The aim of these project was to iterate over the processes of data gathering, visual and programmatic data assessment, data clelaning towards performing informative analyses.
The twitter archive data of the @WeRateDogs account was provided by Udacity, in a .csv format. The dataframe contained 2356 observations and 17 columns, with columns including; tweet_id, dog_stage, name, etc up until August 1, 2017.
The image predictions dataset is available on the Udacity servers and was retrived programmatically using the Requests library.
Additional data were scraped from the Twitter API using the TweePy library. The information retrieved included the twitter_id, favorite_count and retweet_count.
The datasets were assessed: Visually, by displaying the dataset in Jupyter notebook and Excel to detect any quality and tidiness issues. Programmatically, by employing the use of pandas functions and methods. Various issues were detected and a total of ten quality issues and 2 tidiness issues were documented.

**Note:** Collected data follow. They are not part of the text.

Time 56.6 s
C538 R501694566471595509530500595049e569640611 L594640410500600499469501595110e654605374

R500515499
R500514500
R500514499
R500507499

Each documented issue were then addressed programmatically using a range of pandas functions.
The required @WeRateDogs data were gathered, assessed and cleaned. The datasets weere pooled into one dattaframe names twitter_archive_master.csv with 1030 rows and 13 columns. The master dataset is the result of this data cleaning process, but will require further iterations to truly over all the quality and tidiness issues thay are present, since the data wrangling process id iterative.